I’ve been using Dialogue Match on a feature that I am currently working on and I can attest that it works exactly as advertised. It is immediately a must-have tool much like RX. Its first guesses are pretty spot on in each module and those of us who like to tweak have everything easily accessible in the interface. I have a feeling that this will be part of most rerecording mixers kit in short order.

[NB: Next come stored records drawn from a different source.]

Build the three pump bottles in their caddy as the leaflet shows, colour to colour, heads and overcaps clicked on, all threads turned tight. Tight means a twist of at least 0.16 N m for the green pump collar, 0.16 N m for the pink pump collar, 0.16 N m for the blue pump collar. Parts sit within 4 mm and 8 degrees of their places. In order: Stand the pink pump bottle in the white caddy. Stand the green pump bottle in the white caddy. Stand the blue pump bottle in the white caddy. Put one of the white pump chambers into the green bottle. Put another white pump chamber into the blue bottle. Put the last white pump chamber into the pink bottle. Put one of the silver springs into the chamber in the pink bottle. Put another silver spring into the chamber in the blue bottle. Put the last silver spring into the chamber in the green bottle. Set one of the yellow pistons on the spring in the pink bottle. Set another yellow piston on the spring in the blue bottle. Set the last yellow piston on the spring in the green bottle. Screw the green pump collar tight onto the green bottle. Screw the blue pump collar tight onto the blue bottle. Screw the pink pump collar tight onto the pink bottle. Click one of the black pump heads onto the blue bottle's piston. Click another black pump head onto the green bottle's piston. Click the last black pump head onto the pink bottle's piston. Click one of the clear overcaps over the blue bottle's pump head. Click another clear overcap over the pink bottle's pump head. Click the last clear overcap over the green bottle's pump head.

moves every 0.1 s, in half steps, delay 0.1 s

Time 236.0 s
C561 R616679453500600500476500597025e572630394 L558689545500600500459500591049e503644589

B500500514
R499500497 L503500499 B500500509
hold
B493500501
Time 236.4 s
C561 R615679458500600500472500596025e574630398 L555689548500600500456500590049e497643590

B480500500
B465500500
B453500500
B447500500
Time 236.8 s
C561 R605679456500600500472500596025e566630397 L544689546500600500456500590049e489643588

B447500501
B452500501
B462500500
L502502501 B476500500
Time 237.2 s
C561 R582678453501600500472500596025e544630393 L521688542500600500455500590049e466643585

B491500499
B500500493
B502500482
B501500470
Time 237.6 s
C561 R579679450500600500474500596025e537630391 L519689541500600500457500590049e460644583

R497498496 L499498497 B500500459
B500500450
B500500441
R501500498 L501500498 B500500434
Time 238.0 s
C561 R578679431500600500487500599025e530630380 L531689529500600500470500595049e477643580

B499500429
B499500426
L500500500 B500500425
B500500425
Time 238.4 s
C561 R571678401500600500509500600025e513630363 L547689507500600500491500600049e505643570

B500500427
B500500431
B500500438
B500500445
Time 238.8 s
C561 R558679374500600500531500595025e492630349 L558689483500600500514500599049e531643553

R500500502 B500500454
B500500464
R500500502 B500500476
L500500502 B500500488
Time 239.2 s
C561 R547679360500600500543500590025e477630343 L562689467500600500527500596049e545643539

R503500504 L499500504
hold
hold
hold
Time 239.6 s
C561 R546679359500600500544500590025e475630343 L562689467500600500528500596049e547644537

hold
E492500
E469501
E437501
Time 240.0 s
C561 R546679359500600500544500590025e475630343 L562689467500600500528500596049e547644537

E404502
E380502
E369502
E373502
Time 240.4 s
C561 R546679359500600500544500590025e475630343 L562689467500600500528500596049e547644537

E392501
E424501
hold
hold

Dialogue Match chooses a great starting point for the EQ. Its broken into several suggested frequency bands with their suggested amplitudes. Critically listening, in a tuned mixing bay, of course there are times I find that I need to add or dip a bit of EQ, but its proposed EQ bands are usually already in the right ranges. So, if listening to the location bite, I hear it being a bit more “crispy” than suggested, then I can go to the EQ advanced tab and see exactly that frequency that Dialogue Match has chosen to give me that new tone in the audio to be processed. I can then tweak the automation point of that band and fine tune it to better match. A great ear will always be the requirement of a mixer, but Dialogue Match can get you close. Sometimes if feels a bit heavy handed so I can go to the control in the EQ section and pull it down slightly to 85 or 90% to dial in a better match. No matter how much tweaking is required I can attest that it is much easier to let the computer decipher the settings, than to sweep frequencies in an EQ, hoping to hit the sweet spot with ears alone.
The reverb module digs deep into the source file and uses its magic algorithm to determine the reverberant aspects of the file. With the brilliant Exponential reverb technology built in, it can call up a reverb match and get you very close with a couple of mouse clicks. These reverbs are very adjustable so that there is not only predelay and reverb tail controls, but also controls for density, and for the EQ of the reverb itself. These are all controls that a mixer would expect, but the computer analyzation puts all the controls in the proper ranges for you as a starting point. It chooses the reverb type from a plate to a chamber to a room and so on, all to be changed with a click by the mixer if need be.
Ambience Match is a trusted tool that I and many others embraced as soon as it was available. It has saved me on a number of television series that had many challenges due to the extent of exterior locations. Room tone was not always available from production, but knowing that I had the advantage of Ambience Match in my pocket, I could create a series of appropriate room tones to make a convincing blend in the mix. Another useful feature is that similar to the capture module, it has a listen section so you can preview the ambience only if need be.
Chaining all three processes together is a masterstroke. Including the fine adjustments to each stage of the chain keeps it fully in the control of the engineer and their trained ears. The ability to easily A-B changes keeps things moving fast. One nice touch is that after you’ve spent time adjusting the controls, if you find that the original match chosen by the software is better, you can option click the controls and it will snap back to its original suggestions.
Dialogue Match is going to get a lot of use. iZotope is always advancing their product line and this is Version 1.0.0 of Dialogue Match so I am eagerly excited to see how it grows. They are offering a bunch of really good bundles, some, like the Everything Bundle, contain a complete package of multi-channel verbs, and their RX Post Production Suite 4 has a full complement of their post audio software, now including reverbs from Exponential Audio as well.